- Born: Erwin E. Helbig March 7, 1919 Butte, Montana, U.S.
- Died: February 7, 2002 (aged 82) Kalispell, Montana, U.S.
- Education: Mills Academy School of the Art Institute of Chicago
- Occupations: Painter, illustrator, sculptor
- Children: 2 sons

= Bud Helbig =

American painter, illustrator and sculptor

Bud Helbig, born Erwin E. Helbig, (March 7, 1919 – February 7, 2002) was an American painter, illustrator and sculptor. His artwork depicted the American West, especially cowboys.

==Early life==
Helbig was born on March 7, 1919, in Butte, Montana. He grew up in Minnesota, Wisconsin, and Montana's Bitterroot Valley.
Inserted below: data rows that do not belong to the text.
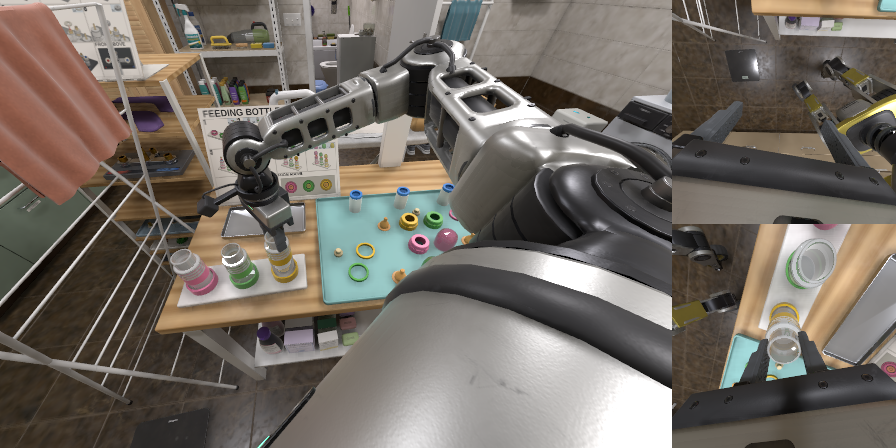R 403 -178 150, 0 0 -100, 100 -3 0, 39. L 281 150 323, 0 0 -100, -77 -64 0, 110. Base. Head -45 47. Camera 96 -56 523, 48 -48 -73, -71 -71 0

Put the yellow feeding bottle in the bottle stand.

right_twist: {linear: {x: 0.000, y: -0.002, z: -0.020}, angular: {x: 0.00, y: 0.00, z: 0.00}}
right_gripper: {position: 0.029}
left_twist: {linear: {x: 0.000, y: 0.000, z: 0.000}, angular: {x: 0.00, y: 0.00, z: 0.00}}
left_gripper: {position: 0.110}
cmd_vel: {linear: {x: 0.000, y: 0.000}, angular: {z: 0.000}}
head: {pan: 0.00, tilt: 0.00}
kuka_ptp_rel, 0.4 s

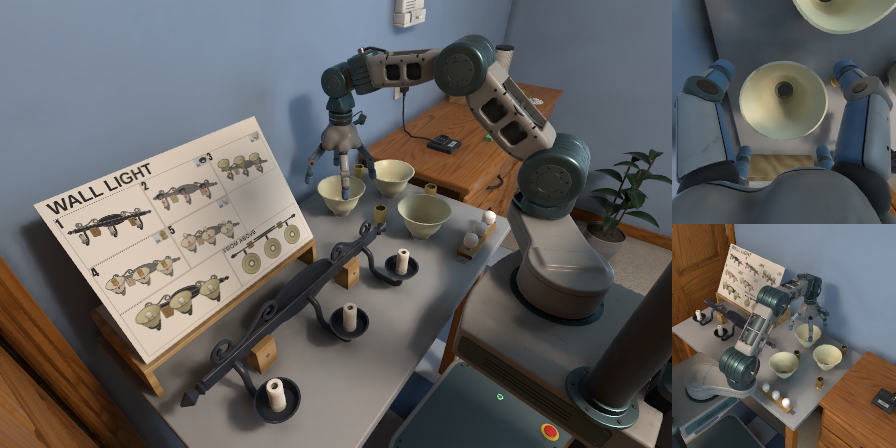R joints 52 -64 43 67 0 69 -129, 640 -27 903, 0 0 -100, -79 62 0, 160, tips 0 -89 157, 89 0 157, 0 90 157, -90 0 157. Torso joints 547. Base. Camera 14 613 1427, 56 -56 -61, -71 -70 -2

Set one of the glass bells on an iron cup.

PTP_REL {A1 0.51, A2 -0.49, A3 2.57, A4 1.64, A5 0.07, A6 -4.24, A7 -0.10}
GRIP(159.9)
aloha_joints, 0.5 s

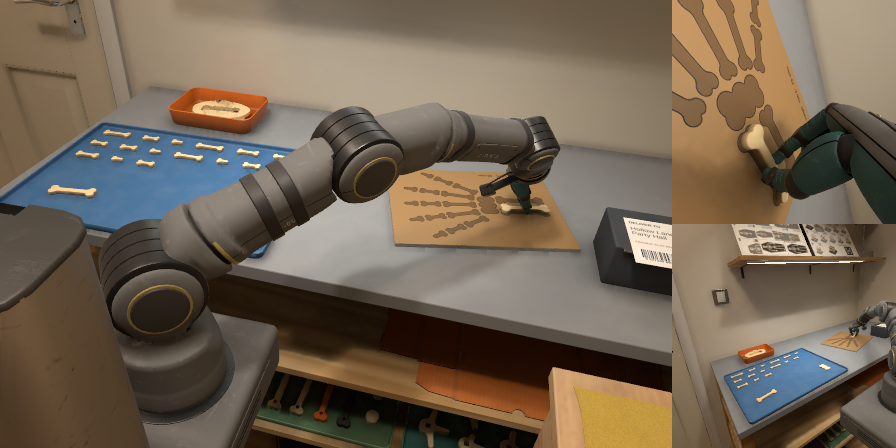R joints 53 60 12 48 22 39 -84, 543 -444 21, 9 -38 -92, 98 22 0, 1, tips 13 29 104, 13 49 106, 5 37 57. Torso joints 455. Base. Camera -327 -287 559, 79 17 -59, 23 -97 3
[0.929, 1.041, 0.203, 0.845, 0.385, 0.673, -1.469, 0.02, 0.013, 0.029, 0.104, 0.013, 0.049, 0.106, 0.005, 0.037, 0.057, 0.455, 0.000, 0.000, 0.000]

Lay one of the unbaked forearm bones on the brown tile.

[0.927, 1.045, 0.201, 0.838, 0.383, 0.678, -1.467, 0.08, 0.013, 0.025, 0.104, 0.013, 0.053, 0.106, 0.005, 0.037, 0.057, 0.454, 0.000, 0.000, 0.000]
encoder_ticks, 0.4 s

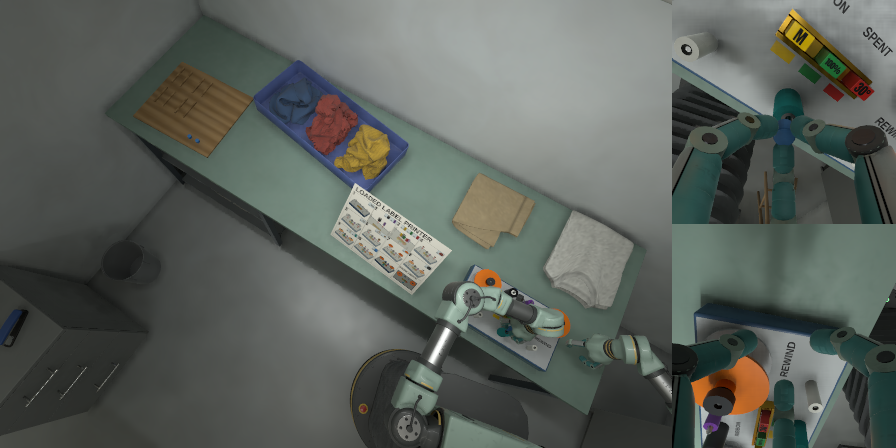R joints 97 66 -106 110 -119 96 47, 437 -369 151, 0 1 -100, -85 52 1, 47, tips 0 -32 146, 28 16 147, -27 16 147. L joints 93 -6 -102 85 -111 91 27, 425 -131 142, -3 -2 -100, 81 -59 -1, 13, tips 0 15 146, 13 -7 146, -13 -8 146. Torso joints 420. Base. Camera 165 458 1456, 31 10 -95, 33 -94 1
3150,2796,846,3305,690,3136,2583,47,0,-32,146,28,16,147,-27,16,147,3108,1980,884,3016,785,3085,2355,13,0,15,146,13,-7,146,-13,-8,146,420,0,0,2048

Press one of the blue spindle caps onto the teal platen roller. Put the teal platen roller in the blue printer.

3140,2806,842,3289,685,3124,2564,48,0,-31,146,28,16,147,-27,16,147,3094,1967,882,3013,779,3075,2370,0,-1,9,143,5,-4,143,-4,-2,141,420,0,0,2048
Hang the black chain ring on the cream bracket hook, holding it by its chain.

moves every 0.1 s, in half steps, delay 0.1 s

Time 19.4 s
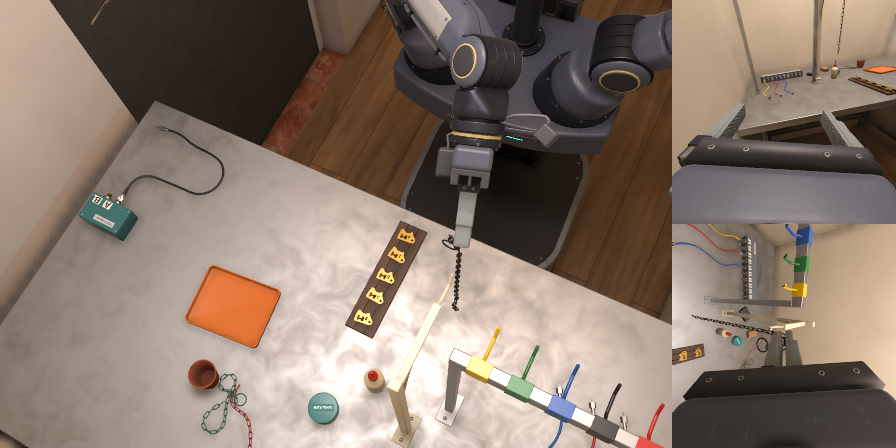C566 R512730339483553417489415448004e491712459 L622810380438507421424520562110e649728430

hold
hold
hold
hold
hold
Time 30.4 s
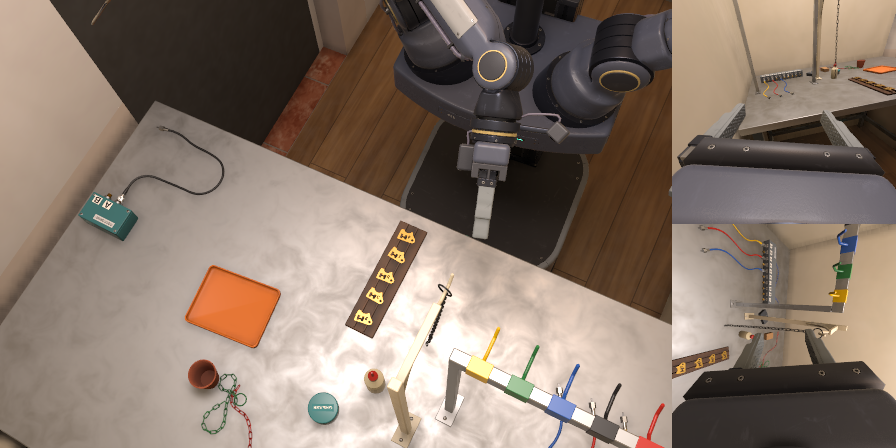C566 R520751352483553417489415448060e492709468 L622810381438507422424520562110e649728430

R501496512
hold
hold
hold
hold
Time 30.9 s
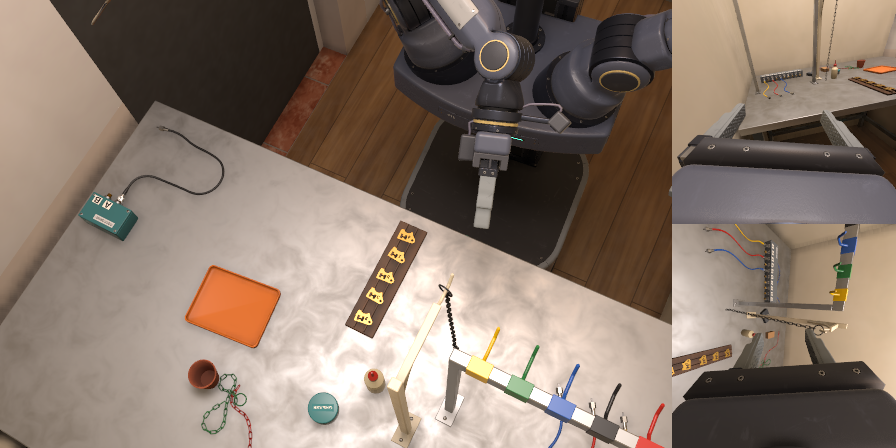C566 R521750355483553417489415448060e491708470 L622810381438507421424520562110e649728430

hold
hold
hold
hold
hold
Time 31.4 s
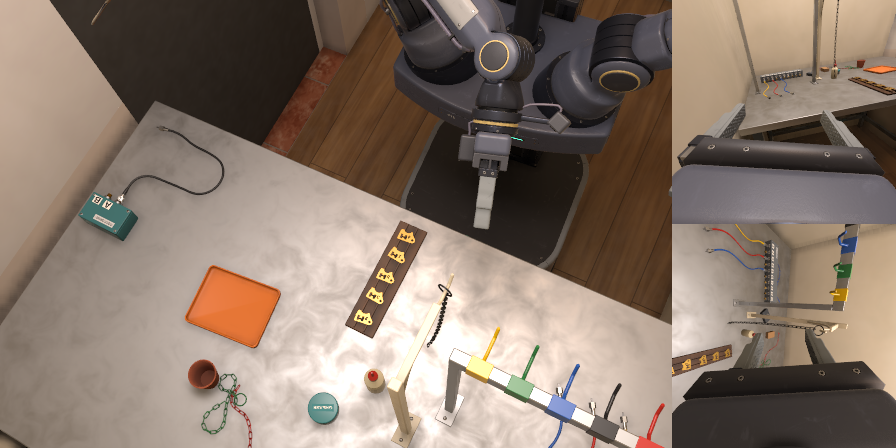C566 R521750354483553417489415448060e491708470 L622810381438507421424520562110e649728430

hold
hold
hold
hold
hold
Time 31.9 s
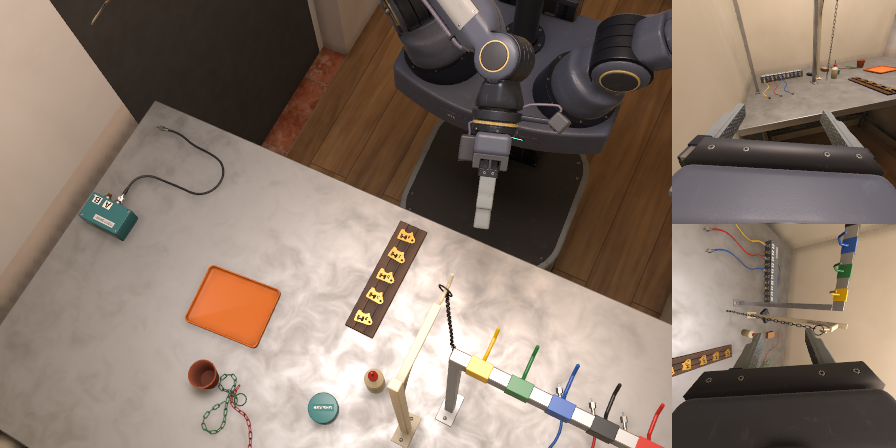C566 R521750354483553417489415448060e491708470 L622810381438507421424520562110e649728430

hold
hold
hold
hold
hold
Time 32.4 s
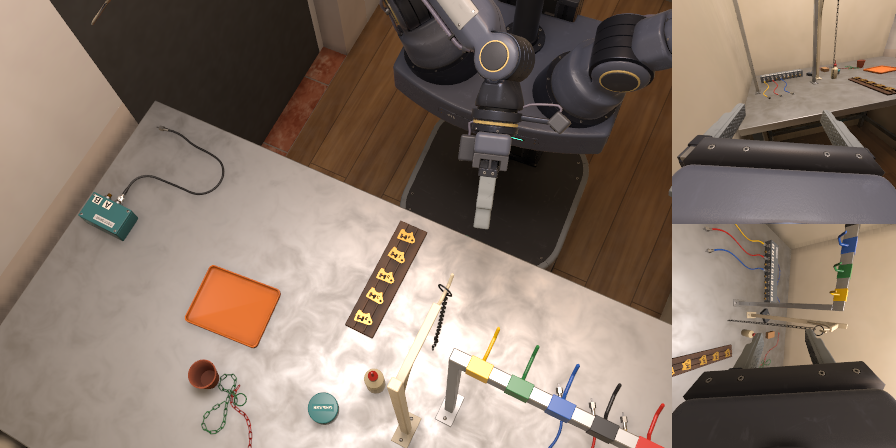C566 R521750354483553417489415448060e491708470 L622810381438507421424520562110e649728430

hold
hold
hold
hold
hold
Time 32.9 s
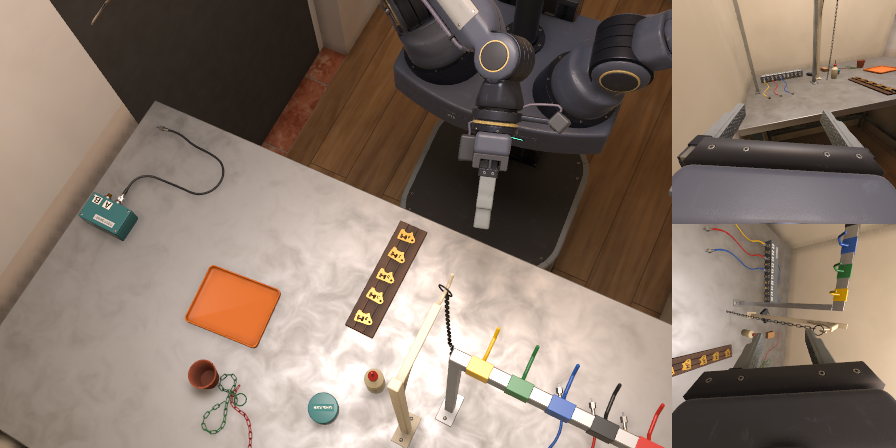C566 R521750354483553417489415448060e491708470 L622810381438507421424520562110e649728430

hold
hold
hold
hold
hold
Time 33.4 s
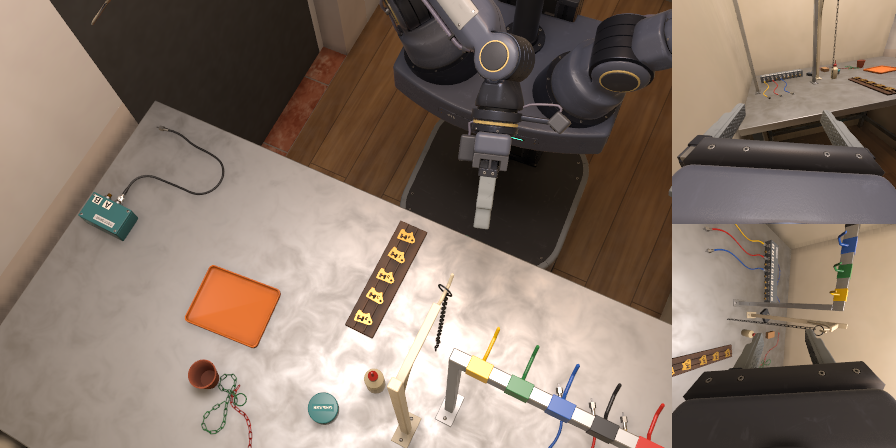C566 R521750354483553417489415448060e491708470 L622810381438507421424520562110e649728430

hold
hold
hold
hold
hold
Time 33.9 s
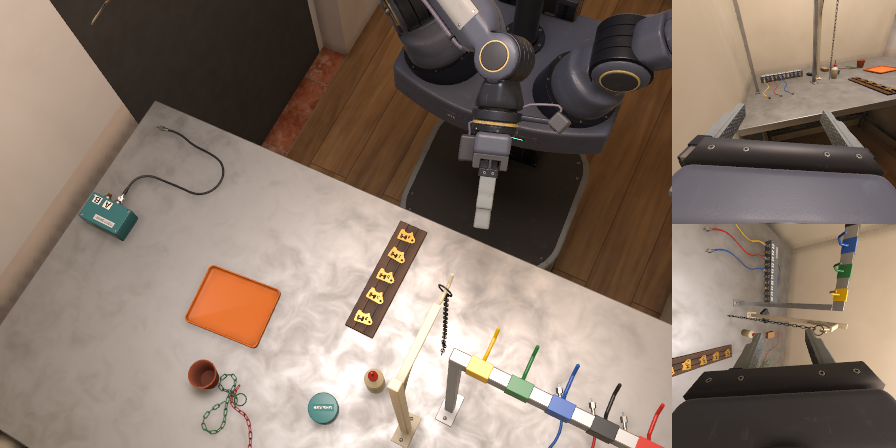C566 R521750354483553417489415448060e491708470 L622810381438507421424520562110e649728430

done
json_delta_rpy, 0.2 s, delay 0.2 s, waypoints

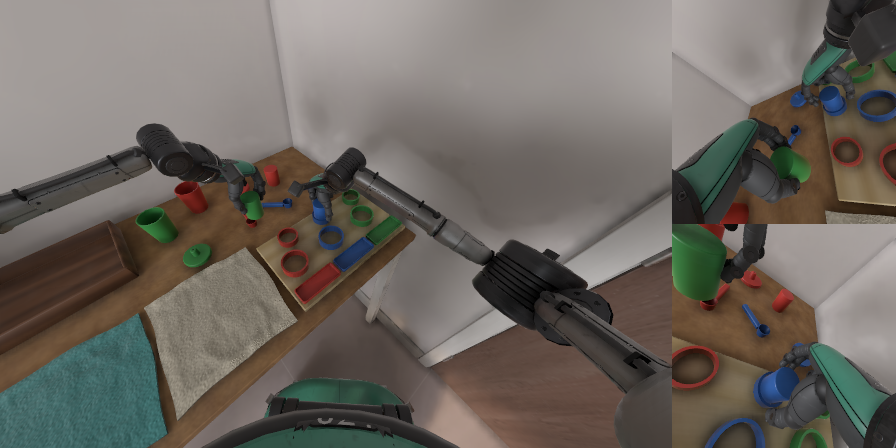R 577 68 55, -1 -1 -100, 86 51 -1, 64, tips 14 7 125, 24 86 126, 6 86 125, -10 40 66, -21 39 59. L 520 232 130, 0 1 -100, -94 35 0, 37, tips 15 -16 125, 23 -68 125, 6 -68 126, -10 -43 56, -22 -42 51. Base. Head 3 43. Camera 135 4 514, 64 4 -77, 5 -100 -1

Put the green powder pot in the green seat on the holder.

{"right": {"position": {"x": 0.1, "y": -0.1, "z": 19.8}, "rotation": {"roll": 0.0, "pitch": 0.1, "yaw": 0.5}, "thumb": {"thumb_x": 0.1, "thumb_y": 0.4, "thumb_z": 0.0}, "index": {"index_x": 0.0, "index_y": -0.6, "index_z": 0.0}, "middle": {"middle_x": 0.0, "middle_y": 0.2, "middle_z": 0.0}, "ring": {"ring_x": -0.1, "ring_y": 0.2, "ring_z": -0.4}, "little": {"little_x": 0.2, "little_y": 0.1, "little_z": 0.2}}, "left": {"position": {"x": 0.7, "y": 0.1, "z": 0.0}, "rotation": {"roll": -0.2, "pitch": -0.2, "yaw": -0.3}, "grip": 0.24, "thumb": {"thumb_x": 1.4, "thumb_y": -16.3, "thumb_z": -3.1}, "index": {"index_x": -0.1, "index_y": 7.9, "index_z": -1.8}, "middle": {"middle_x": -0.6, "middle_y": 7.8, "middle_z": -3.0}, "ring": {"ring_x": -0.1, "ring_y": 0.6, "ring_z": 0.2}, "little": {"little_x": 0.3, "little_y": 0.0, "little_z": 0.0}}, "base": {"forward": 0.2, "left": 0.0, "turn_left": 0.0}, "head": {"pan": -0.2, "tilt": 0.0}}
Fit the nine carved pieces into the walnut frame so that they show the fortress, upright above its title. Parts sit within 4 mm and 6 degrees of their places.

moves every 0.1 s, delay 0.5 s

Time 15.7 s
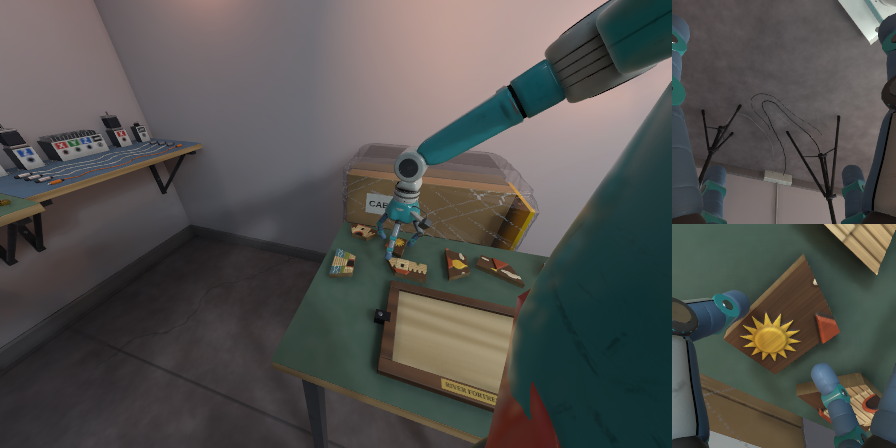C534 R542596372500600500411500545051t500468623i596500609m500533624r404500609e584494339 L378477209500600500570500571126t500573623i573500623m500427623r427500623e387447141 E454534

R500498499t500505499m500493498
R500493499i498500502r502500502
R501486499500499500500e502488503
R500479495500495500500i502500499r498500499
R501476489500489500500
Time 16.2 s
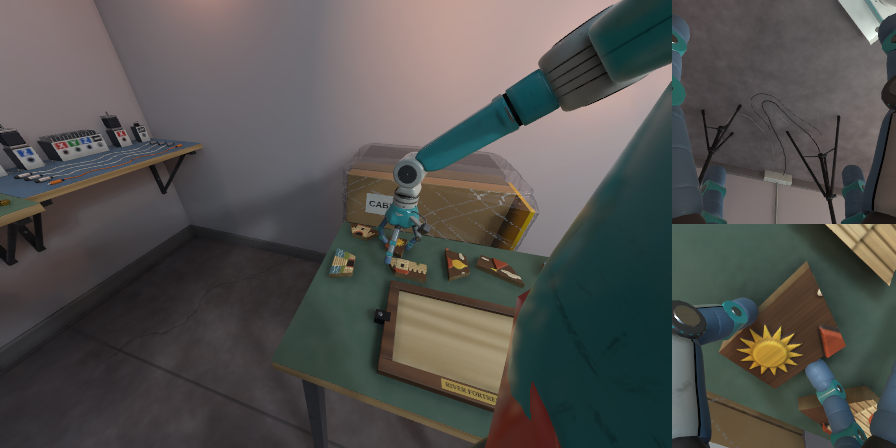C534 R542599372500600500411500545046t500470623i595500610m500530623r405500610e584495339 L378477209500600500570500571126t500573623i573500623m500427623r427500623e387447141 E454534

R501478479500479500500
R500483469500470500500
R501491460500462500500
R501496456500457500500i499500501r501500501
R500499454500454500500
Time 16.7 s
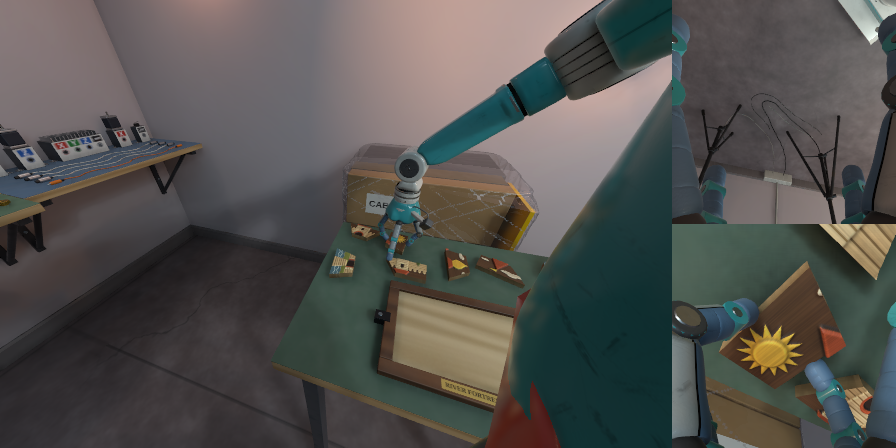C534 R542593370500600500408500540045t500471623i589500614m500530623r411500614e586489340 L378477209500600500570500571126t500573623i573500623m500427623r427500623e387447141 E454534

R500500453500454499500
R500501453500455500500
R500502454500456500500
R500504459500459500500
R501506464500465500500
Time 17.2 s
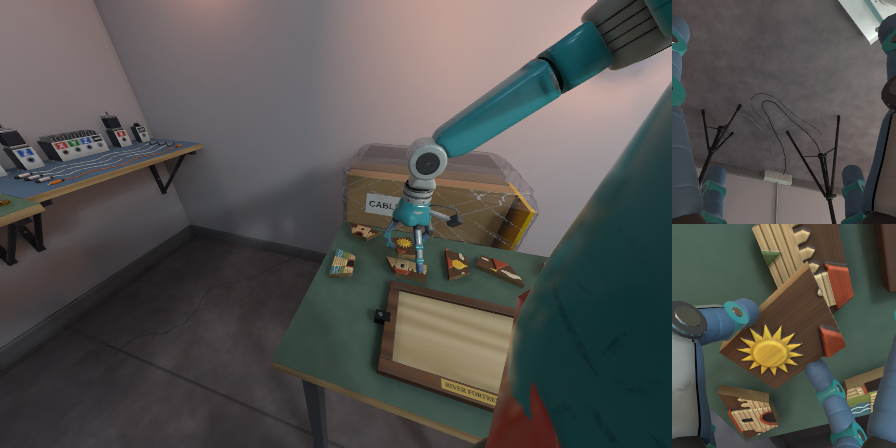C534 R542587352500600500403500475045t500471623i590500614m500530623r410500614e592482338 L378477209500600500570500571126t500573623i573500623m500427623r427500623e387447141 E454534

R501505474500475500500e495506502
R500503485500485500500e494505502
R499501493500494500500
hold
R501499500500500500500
Helbig was educated at the Mills Academy in Saint Paul, Minnesota. He graduated from the School of the Art Institute of Chicago.

==Career==
Helbig began his career as a magazine illustrator in Chicago. He remained in Chicago for two decades until 1969, when he moved to Kalispell, Montana, to become an independent artist. In his paintings, Helbig depicted the American West, especially cowboys. He also designed bronze sculptures.

Helbig joined the Cowboy Artists of America in 1972. His work was added to the permanent collection of the Hockaday Museum of Art in Kalispell.

==Personal life and death==
Helbig never married and had no offspring. He had one brother, Ric, who was also an artist. He resided in Kalispell, Montana.

Helbig died on February 7, 2002, in Kalispell, at age 82.